Der erste Punkt – dass seine Nachkommen Fremdlinge in einem fremden Lande sein würden – ist in jeder Phase unseres Exils in Erfüllung gegangen; und das schließt auch die Gegenwart ein. Zwar haben in neuerer Zeit viele Juden in vielen Ländern gemeint, sie befänden sich nicht mehr in der Galut (im Exil). In ihren Augen war ihre Wahlheimat "ihr" Land, und sie fühlten sich nicht als "Fremdlinge". Nichtsdestoweniger stellen sich, wie wir alle nur zu genau wissen, von Zeit zu Zeit neue Umstände und Ereignisse ein, die den Juden zeigen, dass sie sich Illusionen gemacht haben, dass sie also in Wirklichkeit "Fremdlinge sind in einem Land, das ihnen nicht gehört."

Das der zweite Gesichtspunkt – nämlich dass das jüdische Volk allen Widrigkeiten zum Trotz überlegen würde – sich bewahrheitet hat, wird allgemein als "eine erstaunliche Tatsache" zur Kenntnis genommen. Die größten Weltreiche, mit den fortschrittlichsten Zivilisationen, wie Assyrien, Babylonien, Persien, Griechenland und Rom, sind alle zerfallen und untergegangen, während das kleine jüdische Volk, zerstreut unter den Nationen, "Fremdlinge in fremdem Lande", weiter besteht.

Es ist jedoch der dritte Punkt in G-ttes Enthüllung an Abraham – das ist: die Begründung und Bedingung für diesen wundersamen Fortbestand –, den die Menschen sehr ungern zugeben wollen. Wenn Probleme von Assimilation, Mischehen oder Drogenkultur auftreten, dann kann man jede Sorte von Vorschlägen hören, wie diese zu lösen seien, großartige sowohl wie lächerliche Vorschläge: G-ttesdienste im "Jazz-Stil", "symbolische" Mizwot, Nationalismus oder eine "jüdische Volks-Kultur" – dies sind nur einige der mehr häufigen Anregungen, die angeblich dazu angetan seien, den Fortbestand unseres Volkes zu gewährleisten.

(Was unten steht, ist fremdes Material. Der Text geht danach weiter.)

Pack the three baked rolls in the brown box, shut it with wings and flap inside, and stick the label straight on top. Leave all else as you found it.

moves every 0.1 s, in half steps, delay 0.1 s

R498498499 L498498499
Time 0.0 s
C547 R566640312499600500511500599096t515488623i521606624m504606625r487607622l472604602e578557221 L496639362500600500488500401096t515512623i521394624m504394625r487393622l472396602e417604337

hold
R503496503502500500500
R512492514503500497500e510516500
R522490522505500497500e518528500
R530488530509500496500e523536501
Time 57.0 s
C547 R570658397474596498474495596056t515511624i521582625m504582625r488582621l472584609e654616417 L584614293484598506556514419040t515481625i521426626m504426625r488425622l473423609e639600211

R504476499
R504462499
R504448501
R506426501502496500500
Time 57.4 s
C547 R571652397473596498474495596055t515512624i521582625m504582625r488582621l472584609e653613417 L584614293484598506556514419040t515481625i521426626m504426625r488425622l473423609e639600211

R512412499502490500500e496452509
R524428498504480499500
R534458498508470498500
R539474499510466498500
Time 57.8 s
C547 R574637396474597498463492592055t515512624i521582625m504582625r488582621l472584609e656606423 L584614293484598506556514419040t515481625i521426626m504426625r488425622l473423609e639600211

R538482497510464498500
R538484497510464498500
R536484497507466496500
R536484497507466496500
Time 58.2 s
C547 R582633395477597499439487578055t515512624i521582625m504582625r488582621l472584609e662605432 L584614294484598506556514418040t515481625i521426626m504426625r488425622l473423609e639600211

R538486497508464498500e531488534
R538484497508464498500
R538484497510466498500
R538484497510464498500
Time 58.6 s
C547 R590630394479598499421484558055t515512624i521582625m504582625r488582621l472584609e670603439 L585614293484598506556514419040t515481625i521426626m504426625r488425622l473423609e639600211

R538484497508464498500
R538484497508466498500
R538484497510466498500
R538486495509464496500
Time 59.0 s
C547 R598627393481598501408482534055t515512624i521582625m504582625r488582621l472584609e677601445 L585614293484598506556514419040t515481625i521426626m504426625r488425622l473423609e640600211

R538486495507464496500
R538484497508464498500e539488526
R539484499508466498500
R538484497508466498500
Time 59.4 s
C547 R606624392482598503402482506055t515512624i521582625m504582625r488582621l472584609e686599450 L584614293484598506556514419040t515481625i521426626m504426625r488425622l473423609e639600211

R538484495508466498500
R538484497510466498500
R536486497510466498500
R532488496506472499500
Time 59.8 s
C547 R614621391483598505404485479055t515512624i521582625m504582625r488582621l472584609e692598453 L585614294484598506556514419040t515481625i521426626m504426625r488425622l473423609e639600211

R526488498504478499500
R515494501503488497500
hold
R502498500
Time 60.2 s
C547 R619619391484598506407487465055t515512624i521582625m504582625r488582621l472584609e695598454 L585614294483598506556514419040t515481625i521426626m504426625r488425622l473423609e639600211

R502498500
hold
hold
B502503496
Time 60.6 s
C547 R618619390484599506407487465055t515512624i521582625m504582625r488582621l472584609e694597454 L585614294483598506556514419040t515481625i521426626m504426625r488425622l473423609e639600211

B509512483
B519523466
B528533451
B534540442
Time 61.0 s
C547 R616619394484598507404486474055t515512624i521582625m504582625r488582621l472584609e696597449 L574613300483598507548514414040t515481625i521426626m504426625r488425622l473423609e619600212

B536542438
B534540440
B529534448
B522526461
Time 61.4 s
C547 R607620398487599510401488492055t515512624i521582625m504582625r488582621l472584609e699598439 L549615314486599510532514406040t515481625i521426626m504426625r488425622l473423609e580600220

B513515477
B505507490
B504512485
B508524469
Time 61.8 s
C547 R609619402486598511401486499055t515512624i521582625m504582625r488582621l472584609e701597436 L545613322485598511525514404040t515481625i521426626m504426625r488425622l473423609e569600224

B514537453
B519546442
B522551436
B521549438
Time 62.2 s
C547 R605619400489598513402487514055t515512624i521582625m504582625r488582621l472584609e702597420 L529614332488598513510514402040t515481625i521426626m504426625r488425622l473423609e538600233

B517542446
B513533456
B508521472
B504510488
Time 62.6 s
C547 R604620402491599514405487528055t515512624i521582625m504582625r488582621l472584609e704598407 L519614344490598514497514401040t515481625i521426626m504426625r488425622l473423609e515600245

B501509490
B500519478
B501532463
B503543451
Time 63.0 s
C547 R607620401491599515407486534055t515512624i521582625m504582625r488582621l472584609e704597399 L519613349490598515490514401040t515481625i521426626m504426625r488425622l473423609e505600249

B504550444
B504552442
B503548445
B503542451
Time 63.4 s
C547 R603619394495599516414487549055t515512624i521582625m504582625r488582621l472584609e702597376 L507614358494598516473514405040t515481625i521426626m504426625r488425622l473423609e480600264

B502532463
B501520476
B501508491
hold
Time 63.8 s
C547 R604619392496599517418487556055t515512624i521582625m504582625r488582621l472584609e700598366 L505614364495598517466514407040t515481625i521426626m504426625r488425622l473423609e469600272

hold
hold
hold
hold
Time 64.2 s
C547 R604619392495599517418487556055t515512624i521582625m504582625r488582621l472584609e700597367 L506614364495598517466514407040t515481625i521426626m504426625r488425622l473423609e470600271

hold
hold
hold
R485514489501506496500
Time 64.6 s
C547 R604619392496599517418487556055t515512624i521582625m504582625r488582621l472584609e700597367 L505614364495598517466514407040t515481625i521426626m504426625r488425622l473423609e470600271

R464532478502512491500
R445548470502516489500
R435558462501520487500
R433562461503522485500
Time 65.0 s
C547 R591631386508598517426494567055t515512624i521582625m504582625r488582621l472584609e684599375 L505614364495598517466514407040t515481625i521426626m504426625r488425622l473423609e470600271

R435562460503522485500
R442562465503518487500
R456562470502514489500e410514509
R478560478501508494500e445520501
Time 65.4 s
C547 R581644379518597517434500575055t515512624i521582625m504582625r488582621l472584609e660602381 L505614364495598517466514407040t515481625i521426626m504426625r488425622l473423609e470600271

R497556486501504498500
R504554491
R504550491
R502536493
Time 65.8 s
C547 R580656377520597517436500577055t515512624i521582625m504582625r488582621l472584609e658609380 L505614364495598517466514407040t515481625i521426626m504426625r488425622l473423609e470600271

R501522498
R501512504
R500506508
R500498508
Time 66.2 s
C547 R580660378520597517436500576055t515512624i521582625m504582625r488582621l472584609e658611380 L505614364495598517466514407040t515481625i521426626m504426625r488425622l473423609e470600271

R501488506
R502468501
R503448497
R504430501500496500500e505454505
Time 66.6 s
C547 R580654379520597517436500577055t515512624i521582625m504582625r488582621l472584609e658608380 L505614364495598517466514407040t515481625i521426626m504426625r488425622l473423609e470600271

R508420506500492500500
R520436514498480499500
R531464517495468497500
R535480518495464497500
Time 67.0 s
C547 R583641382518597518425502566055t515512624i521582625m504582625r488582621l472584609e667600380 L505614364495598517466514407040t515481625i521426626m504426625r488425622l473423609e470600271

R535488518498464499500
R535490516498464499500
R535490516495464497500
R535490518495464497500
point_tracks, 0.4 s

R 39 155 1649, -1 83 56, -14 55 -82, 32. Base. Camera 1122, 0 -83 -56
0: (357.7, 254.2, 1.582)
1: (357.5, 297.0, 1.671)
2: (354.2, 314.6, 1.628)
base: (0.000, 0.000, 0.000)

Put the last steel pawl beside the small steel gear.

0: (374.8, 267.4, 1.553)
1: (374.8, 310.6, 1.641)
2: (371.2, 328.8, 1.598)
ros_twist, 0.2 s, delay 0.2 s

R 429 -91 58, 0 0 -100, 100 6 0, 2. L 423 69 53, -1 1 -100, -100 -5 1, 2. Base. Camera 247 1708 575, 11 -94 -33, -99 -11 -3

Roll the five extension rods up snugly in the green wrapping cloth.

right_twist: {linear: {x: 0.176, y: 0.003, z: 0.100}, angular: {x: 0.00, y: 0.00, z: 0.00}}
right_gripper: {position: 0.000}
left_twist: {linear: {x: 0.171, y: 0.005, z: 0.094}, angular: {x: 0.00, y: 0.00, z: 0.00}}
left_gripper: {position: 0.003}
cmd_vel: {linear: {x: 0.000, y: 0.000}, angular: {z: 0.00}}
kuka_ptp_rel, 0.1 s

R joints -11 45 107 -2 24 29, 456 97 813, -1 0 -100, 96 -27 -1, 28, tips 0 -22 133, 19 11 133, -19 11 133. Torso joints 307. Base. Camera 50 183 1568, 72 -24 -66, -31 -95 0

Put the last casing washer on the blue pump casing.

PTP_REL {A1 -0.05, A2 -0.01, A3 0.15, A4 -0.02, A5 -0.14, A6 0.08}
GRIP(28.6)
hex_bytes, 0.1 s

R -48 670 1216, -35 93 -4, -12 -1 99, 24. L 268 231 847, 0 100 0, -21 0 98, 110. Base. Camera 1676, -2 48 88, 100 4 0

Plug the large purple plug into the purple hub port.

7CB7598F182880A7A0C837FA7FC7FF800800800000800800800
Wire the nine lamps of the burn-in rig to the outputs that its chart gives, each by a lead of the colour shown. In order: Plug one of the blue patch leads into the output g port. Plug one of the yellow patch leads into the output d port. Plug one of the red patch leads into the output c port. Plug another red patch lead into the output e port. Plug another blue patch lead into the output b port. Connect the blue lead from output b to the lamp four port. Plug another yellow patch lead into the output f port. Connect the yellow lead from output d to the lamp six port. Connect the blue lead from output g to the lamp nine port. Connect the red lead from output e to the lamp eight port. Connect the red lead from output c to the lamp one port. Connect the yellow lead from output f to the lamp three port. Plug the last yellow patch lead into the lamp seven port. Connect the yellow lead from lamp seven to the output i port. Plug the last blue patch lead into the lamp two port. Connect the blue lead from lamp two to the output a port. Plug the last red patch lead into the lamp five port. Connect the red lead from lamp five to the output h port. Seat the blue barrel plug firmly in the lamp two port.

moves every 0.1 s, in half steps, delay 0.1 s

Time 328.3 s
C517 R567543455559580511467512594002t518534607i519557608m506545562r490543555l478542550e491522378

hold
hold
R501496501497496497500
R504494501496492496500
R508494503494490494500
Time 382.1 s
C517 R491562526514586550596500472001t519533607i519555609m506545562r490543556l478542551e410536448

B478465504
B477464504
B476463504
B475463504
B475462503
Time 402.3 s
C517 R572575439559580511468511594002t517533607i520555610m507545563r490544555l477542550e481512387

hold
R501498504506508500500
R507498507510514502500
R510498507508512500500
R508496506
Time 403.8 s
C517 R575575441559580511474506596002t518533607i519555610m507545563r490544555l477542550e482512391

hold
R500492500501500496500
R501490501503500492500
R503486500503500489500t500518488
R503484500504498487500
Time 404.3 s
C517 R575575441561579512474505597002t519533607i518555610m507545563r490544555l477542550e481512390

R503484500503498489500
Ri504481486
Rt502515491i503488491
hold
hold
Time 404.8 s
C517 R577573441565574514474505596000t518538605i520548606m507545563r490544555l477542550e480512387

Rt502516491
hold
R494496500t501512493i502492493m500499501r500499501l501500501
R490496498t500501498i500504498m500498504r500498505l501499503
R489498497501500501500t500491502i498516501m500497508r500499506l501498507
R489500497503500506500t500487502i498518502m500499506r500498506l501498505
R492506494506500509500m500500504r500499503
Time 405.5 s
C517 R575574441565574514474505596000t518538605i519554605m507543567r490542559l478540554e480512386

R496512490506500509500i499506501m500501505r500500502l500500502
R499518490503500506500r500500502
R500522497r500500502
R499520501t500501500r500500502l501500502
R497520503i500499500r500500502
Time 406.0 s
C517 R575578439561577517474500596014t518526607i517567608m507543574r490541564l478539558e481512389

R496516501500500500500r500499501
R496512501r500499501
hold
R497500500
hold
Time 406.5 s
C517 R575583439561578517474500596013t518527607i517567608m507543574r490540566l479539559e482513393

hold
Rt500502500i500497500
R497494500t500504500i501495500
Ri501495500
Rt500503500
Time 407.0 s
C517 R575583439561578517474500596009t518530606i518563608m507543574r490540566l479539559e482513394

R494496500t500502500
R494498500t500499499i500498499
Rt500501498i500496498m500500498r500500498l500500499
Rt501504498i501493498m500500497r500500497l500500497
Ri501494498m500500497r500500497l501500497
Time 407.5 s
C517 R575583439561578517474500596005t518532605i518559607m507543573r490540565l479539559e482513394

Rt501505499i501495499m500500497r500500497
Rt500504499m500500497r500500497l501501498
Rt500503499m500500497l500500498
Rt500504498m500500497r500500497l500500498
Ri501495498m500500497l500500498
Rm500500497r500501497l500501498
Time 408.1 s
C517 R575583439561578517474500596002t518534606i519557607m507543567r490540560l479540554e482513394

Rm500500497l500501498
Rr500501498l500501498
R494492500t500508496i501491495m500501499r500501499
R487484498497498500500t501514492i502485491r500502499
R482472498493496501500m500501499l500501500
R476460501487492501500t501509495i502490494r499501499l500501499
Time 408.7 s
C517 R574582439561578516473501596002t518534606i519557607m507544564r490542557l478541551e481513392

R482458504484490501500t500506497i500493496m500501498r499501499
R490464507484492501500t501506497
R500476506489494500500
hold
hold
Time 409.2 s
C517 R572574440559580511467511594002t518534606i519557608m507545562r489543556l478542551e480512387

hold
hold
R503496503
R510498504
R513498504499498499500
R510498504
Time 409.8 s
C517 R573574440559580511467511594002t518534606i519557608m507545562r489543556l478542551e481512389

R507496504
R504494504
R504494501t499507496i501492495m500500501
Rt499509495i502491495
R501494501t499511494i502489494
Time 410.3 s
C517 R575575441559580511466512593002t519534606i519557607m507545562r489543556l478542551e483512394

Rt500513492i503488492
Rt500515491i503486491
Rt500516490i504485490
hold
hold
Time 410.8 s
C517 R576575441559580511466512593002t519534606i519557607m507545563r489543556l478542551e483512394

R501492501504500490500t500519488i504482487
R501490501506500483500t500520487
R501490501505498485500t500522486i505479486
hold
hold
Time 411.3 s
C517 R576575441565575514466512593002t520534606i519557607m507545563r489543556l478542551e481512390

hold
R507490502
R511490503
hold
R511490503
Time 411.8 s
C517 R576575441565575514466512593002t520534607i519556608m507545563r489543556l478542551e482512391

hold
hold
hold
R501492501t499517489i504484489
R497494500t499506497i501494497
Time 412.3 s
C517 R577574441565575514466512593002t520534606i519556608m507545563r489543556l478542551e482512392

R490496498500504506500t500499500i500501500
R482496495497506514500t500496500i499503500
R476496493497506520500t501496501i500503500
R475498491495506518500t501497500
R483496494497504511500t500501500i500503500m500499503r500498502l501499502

Das wesentliche Element jedoch, auf dem immer und überall die Einheit unseres verstreuten Volkes beruht hat und auch heute beruht, das wird nicht erwähnt: Tora und Mizwot, unser Bund mit G-tt, unser jüdischer Lebensweg, der grundsätzlich der gleiche geblieben ist in allen Zeitaltern und an allen Orten.

Jeder Vorschlag zur Lösung der Probleme, mit denen sich heutzutage viele unserer jungen Leute abplagen, muss eine Stärkung des Brit ins Auge fassen, unseres Bundes und unserer Bindung an G-tt durch Tora und Mizwot. Wer unsere Geschichte gründlich und unvoreingenommen studiert, der muss klar einsehen, dass die Einhaltung von Tora und Mizwot im täglichen Leben vorderster Garant unserer Existenz und unseres Überlebens ist.